************************ PerfectPhy: Experiment Scripts ************************
* Written by Michael Coulombe                                                  *
********************************************************************************

This directory includes python scripts used to automate experiments on the
performance and output of PerfectPhy. The general way to run a script is:

$ python [SCRIPT NAME] [# TRIALS] [# PARALLEL]

Synthetic data is generated using ms. Source code to build ms is available here:
http://home.uchicago.edu/~rhudson1/source/mksamples.html

The parameters of the data generated is determined by variables in the script.
To change the parameters, change the initial values of the variables "nmRange"
and "kRange" in the function "runTests()" (this is the same in all scripts).

The script will run the experiment on all combinations of parameters, and each
combination will be run TRIALS number of times total by spawning PARALLEL number
of processes of PerfectPhy at a time.

The following files must be in the same directory as the script when run:
    perfectphy
    ms
    multextract.pl


Synthetic Data Generation Programs:

ms - an executable version of Hudson's ms program compiled for Linux. Generates
random synthetic data. Source code and more information found at:
http://home.uchicago.edu/~rhudson1/

multextract.pl - a Perl program to extract individual datasets from the file
created by ms. Each individual dataset is named [k]state[n].[m].[i], where k is
the number of allowed states, n and m are the dimensions of the problem
instance, and i is the integer identifier for the instance.

Example commands to generate t instances of (up to) k-state, n by m datasets:
    $ ./ms [n] [t] -s [m*(k-1)] -r 0.0 5000 > mybigdata
    $ perl multextract.pl mybigdata 0 [k] > /dev/null


The scripts:

run_tests.py - A Python (2.7) script which generates datasets with ms and runs
perfectphy on them to measure run time. Command line input is the number of
trials per parameter triplet and the number of trials to run in parallel. Output
is appended to results.txt and displayed in real-time to stdout.
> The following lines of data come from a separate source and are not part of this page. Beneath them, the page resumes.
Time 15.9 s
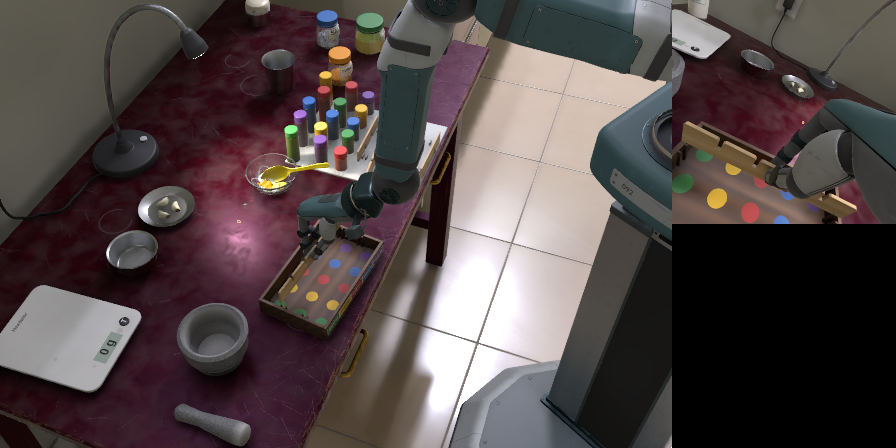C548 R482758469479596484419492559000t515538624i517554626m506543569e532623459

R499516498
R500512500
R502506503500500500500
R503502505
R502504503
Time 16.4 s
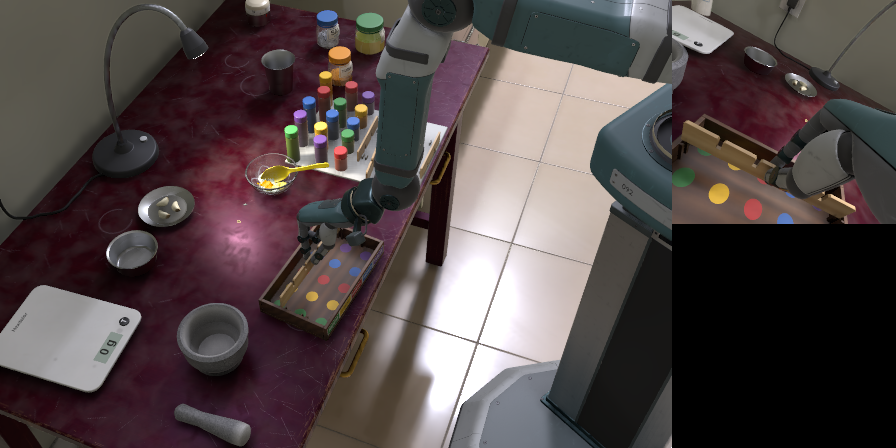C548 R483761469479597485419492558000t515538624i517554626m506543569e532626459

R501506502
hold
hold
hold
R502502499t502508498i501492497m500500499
run_tests_dagsize.py - A Python (2.7) script which measures the DAG filesize on
a variety of parameters. Output is appended to results_dagsize.txt and displayed
in real-time to stdout.

run_tests_md.py - A Python (2.7) script which measures the run time of
perfectphy on datsets with missing data on a variety of parameters. Output is
appended to results.txt and displayed in real-time to stdout.
WARNING: This script additionally expects that the file missingdata.cpp in the
tools directory was compiled and the executable moved to the same directory.

run_tests_rc.py - A Python (2.7) script which measures the run time of
charremoval.py on a variety of parameters. Output is appended to results.txt and
displayed in real-time to stdout.

run_tests_treecount.py - A Python (2.7) script which runs perfectphy on a
variety of parameters and counts the number of minimal enumerated trees. Output
is appended to results_trees.txt and displayed in real-time to stdout.

run_tests_mintree.py - A Python (2.7) script which runs perfectphy on a variety
of parameters and compares the size of the tree output by the initial DP with
the size of the smallest minimal enumerated tree. Output is appended to
results_mintree.txt and displayed in real-time to stdout.
WARNING: This script assumes perfectphy was modified to output tree sizes. To
build perfectphy with the proper output:
    $ cd src
    $ make runtestmintree
    $ mv perfectphy_mintree ../experiments